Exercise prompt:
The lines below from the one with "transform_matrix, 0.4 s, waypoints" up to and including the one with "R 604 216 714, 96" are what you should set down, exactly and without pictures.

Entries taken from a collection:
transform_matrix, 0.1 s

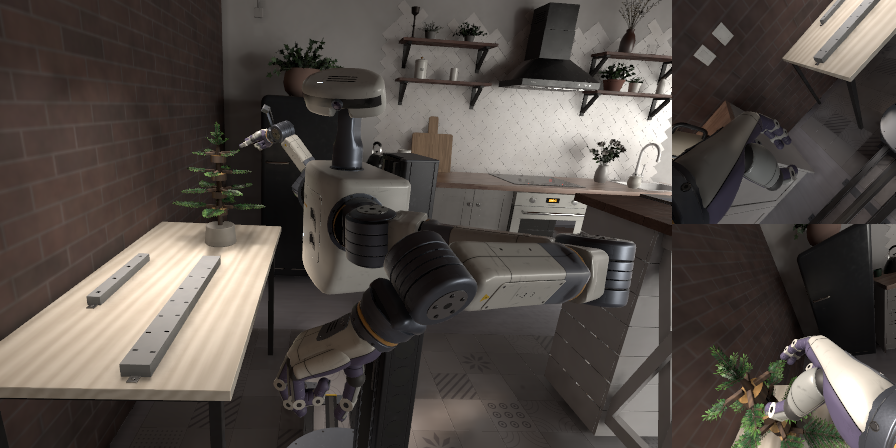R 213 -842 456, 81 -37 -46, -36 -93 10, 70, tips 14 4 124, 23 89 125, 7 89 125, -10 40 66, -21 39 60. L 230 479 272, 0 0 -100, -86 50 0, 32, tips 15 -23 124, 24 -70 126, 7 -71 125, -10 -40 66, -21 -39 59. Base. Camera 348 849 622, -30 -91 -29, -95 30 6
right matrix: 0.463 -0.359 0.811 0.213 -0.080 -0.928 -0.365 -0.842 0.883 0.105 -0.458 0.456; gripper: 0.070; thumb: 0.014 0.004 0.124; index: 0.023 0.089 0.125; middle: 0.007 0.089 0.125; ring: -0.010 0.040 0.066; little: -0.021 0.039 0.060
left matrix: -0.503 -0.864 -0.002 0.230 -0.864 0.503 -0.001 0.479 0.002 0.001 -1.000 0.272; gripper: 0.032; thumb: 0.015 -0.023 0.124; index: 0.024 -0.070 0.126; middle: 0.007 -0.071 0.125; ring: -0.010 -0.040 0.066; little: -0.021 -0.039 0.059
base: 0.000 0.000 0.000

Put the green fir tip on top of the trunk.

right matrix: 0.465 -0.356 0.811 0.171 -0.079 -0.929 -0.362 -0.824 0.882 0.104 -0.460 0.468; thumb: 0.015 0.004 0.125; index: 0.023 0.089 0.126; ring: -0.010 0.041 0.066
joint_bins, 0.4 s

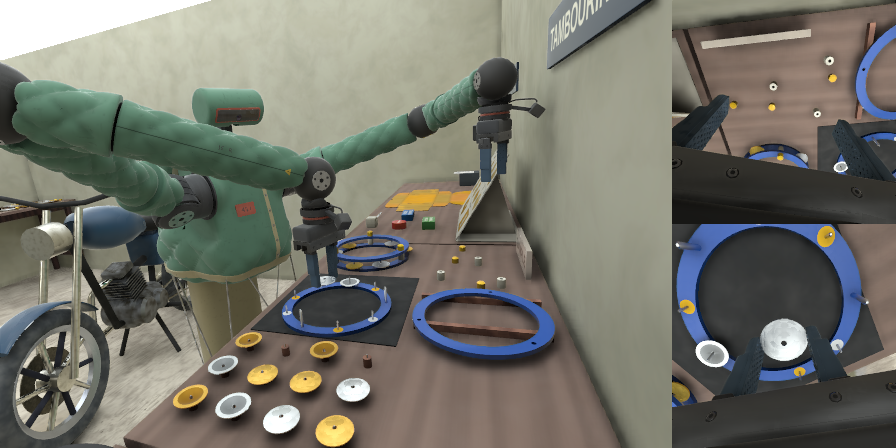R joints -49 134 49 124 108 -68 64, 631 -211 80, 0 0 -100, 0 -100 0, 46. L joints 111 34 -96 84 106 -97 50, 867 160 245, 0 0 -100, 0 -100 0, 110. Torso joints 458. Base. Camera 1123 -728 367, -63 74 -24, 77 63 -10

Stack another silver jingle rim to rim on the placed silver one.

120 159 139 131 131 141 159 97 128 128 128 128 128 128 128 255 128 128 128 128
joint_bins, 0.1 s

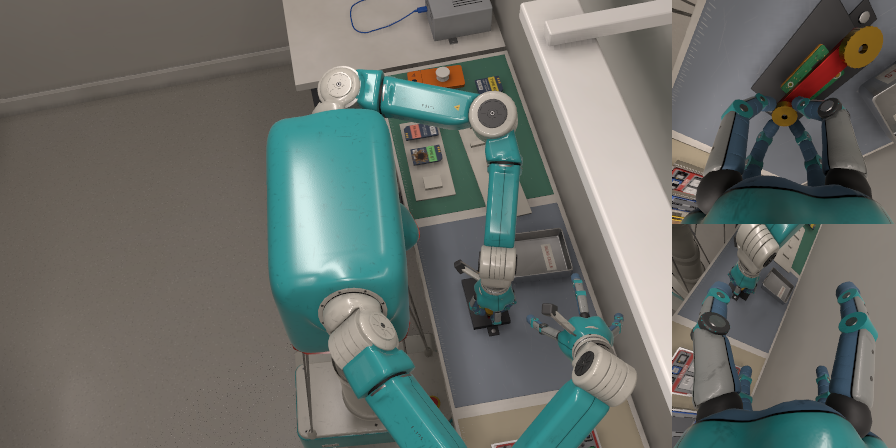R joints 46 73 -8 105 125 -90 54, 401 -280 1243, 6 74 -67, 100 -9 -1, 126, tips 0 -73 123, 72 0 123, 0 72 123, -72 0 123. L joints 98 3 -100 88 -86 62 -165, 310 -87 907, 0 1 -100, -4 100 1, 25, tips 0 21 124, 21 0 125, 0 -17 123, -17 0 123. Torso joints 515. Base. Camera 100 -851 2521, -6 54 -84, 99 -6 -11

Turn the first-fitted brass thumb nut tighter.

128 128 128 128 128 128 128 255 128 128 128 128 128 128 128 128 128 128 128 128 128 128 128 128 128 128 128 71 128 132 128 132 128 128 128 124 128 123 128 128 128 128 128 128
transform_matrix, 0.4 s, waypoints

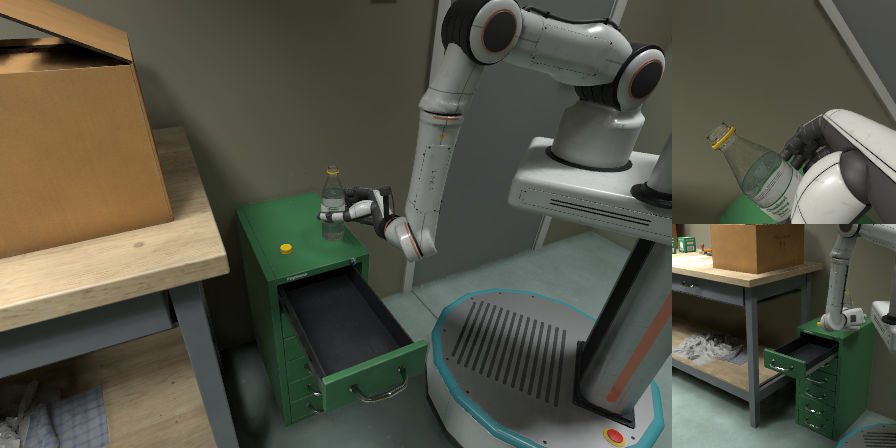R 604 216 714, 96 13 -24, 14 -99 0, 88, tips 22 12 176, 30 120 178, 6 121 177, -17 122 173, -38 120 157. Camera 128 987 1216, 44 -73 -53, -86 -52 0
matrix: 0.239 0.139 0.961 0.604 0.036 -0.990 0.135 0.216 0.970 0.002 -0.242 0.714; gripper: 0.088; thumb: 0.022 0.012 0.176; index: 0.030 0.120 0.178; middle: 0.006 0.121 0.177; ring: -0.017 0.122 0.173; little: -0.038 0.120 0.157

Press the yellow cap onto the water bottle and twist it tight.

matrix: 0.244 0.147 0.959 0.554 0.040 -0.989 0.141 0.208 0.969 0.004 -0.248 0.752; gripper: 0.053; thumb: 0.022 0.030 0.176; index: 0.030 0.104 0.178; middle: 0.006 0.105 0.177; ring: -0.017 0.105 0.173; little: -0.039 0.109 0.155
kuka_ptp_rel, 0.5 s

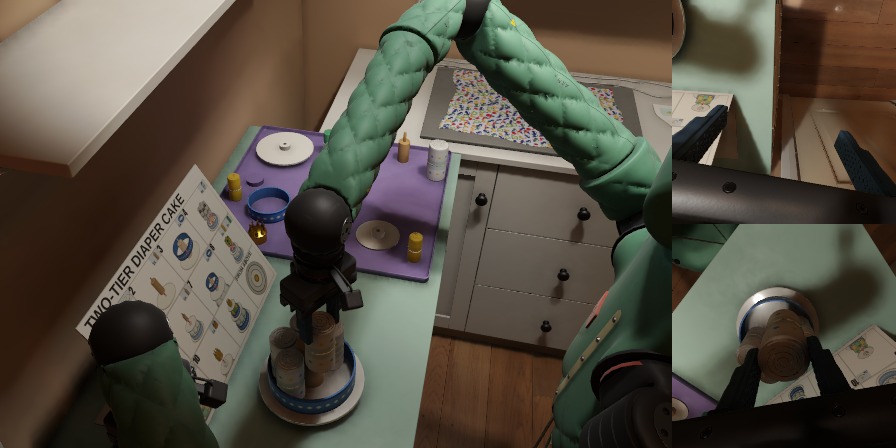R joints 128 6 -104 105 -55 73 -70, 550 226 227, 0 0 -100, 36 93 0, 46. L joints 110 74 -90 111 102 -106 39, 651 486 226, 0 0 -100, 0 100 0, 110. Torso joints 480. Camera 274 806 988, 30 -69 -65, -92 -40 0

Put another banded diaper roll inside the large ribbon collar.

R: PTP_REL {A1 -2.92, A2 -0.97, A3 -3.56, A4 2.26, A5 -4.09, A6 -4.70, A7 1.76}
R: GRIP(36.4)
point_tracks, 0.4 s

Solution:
transform_matrix, 0.4 s, waypoints

R 604 216 714, 96 13 -24, 14 -99 0, 88, tips 22 12 176, 30 120 178, 6 121 177, -17 122 173, -38 120 157. Camera 128 987 1216, 44 -73 -53, -86 -52 0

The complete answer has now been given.